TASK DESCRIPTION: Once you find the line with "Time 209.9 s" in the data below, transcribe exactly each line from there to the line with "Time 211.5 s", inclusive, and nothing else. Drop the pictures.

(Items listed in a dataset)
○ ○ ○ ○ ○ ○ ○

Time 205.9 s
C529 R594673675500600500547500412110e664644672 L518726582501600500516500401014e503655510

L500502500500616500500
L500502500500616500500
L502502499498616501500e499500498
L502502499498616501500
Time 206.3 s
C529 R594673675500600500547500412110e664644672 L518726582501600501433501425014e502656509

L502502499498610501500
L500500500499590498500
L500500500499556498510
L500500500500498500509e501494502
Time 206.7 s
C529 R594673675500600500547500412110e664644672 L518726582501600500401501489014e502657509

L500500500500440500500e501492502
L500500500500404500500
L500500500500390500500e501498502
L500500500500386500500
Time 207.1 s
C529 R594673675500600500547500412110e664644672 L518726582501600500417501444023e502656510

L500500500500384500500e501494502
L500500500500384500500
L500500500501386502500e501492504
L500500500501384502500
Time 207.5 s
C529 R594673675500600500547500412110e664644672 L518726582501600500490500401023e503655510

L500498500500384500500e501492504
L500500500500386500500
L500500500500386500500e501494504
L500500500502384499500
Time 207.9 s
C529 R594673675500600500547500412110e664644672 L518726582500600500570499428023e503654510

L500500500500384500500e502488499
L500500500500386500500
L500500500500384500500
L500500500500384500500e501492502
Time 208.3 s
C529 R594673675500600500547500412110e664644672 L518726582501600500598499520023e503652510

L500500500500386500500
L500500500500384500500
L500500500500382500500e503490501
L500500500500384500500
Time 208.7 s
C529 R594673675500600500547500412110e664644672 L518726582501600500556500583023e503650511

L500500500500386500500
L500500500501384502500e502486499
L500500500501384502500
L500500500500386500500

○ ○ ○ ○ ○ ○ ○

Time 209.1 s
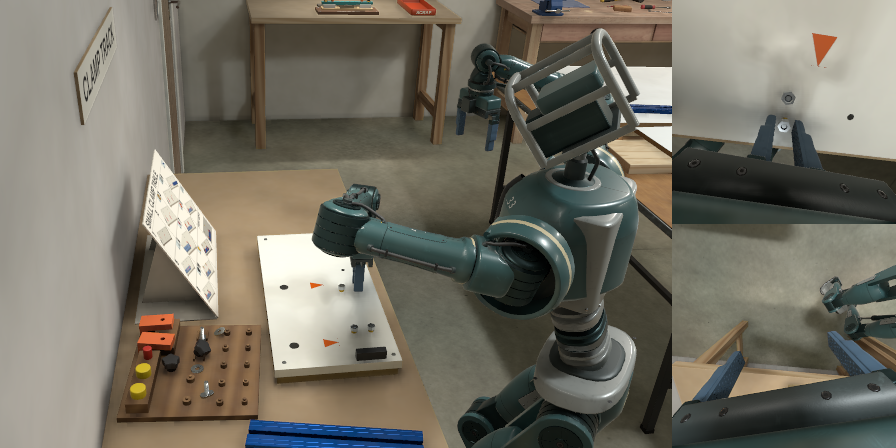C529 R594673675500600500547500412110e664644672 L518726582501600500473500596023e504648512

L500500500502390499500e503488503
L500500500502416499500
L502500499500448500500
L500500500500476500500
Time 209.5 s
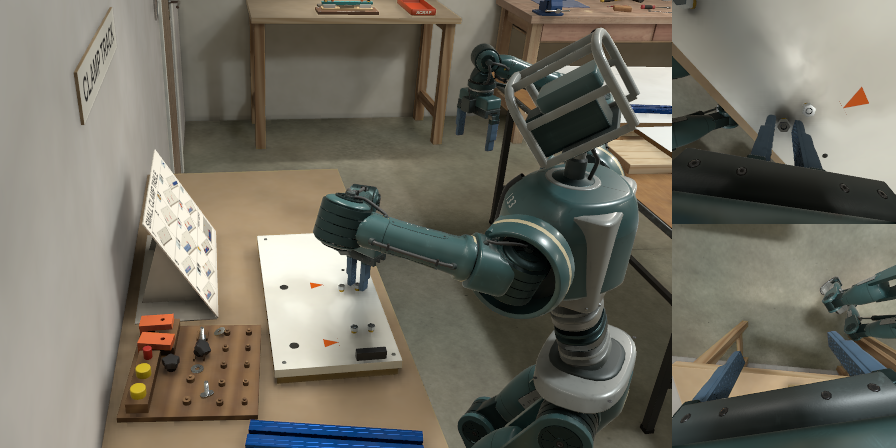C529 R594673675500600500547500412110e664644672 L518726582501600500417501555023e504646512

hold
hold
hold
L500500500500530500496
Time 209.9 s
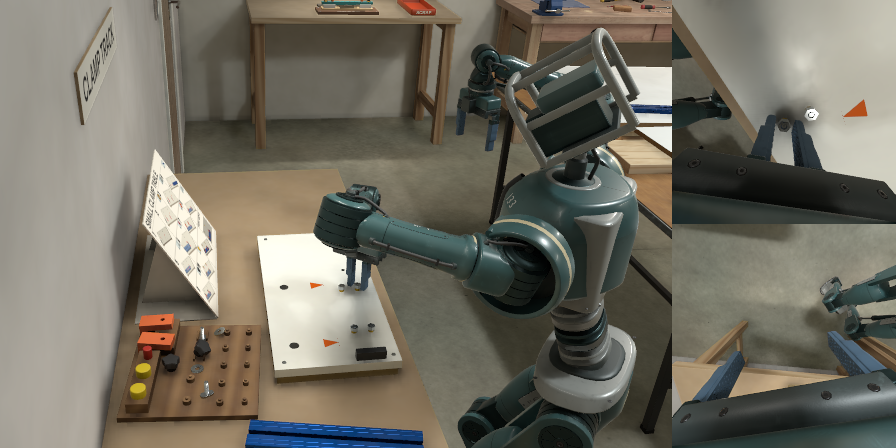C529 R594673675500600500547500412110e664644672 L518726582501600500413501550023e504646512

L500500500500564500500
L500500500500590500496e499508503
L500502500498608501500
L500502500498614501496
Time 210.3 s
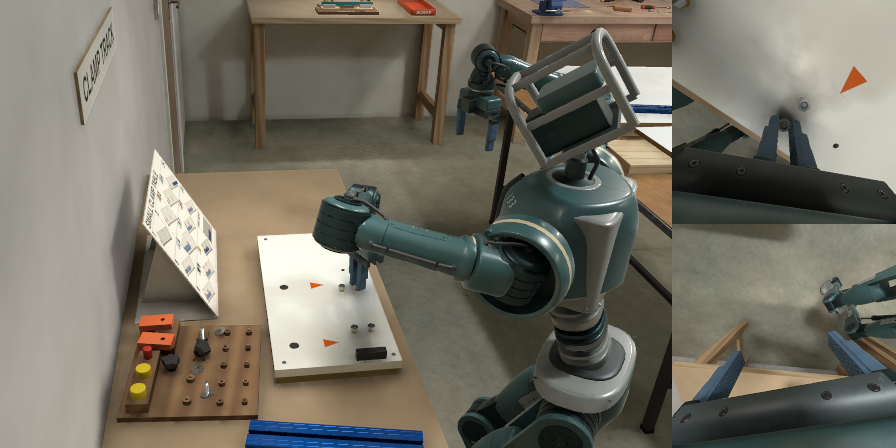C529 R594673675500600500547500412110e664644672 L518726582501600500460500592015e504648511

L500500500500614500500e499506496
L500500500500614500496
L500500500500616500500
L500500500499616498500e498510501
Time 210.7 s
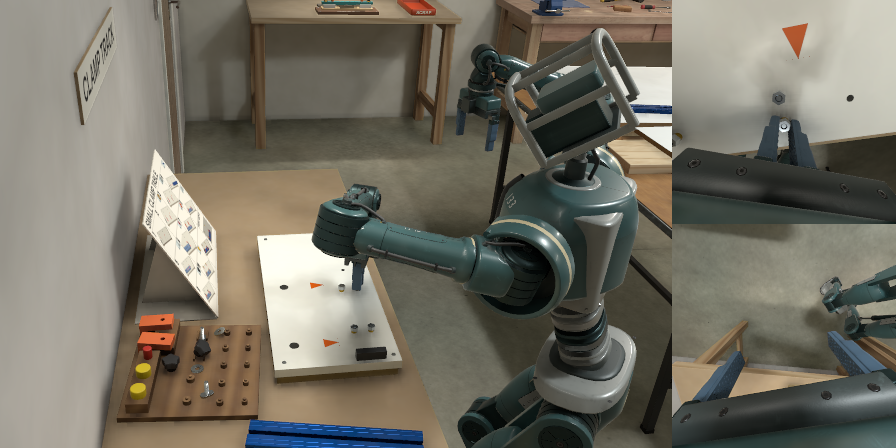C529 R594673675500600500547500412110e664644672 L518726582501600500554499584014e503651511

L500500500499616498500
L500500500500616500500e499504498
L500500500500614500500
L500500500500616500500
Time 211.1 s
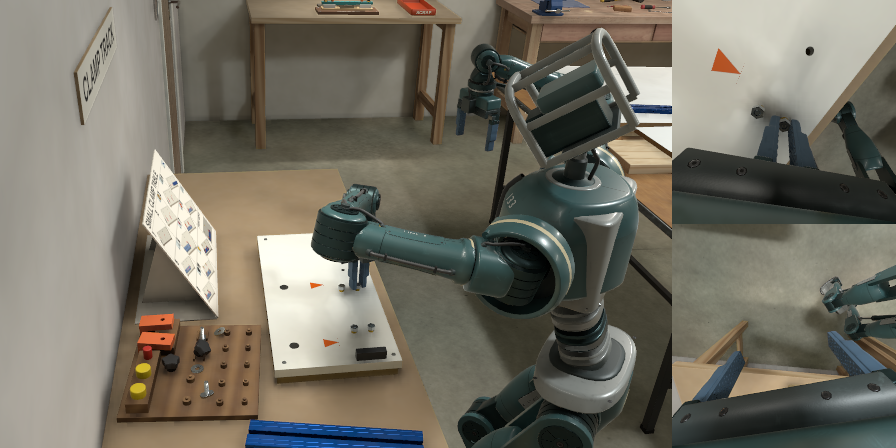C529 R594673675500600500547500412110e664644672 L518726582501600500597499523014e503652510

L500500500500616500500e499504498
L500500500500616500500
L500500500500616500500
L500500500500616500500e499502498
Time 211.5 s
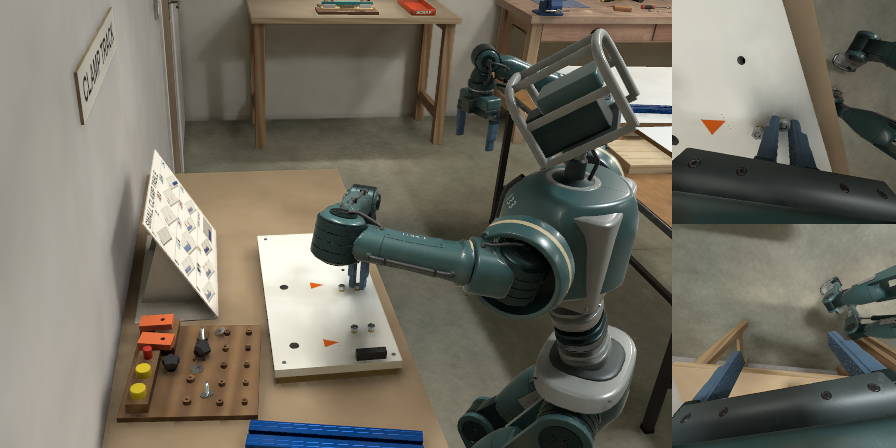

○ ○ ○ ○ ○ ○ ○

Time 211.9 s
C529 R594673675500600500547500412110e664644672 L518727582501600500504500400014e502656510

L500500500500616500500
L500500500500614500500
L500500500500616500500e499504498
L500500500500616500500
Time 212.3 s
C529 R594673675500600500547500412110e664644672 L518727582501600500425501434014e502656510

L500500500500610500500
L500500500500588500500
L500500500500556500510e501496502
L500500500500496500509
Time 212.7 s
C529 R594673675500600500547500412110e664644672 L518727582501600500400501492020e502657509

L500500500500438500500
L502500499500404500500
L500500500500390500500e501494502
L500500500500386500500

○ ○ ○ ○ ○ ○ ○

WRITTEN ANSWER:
Time 209.9 s
C529 R594673675500600500547500412110e664644672 L518726582501600500413501550023e504646512

L500500500500564500500
L500500500500590500496e499508503
L500502500498608501500
L500502500498614501496
Time 210.3 s
C529 R594673675500600500547500412110e664644672 L518726582501600500460500592015e504648511

L500500500500614500500e499506496
L500500500500614500496
L500500500500616500500
L500500500499616498500e498510501
Time 210.7 s
C529 R594673675500600500547500412110e664644672 L518726582501600500554499584014e503651511

L500500500499616498500
L500500500500616500500e499504498
L500500500500614500500
L500500500500616500500
Time 211.1 s
C529 R594673675500600500547500412110e664644672 L518726582501600500597499523014e503652510

L500500500500616500500e499504498
L500500500500616500500
L500500500500616500500
L500500500500616500500e499502498
Time 211.5 s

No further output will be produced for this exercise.